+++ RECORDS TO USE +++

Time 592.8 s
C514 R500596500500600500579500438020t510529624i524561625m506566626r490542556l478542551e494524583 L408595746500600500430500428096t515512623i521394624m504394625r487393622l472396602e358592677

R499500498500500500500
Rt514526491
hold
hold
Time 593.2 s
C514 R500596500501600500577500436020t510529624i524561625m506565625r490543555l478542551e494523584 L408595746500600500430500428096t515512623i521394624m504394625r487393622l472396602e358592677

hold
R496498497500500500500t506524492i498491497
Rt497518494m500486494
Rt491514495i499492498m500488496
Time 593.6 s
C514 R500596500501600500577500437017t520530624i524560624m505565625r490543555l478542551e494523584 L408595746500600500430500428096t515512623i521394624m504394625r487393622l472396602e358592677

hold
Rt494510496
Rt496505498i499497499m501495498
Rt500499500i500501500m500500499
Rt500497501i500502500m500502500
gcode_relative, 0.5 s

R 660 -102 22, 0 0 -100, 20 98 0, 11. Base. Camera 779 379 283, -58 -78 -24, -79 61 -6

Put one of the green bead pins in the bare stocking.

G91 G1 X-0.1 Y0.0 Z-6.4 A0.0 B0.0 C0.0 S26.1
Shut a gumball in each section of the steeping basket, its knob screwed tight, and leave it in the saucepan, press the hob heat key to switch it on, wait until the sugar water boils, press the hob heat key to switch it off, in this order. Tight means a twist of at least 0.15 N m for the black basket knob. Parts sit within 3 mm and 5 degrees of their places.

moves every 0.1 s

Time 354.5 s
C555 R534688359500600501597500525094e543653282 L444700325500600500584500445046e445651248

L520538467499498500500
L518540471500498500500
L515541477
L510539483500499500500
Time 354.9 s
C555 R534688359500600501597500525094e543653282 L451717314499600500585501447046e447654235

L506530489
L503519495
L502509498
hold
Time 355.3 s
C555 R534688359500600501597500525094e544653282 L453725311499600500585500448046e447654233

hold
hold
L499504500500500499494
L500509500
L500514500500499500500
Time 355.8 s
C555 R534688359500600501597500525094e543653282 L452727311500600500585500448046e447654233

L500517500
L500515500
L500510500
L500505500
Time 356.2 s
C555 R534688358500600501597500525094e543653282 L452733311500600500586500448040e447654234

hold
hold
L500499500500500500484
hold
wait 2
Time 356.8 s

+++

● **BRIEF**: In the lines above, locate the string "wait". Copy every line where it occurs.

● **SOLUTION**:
Shut a gumball in each section of the steeping basket, its knob screwed tight, and leave it in the saucepan, press the hob heat key to switch it on, wait until the sugar water boils, press the hob heat key to switch it off, in this order. Tight means a twist of at least 0.15 N m for the black basket knob. Parts sit within 3 mm and 5 degrees of their places.
wait 2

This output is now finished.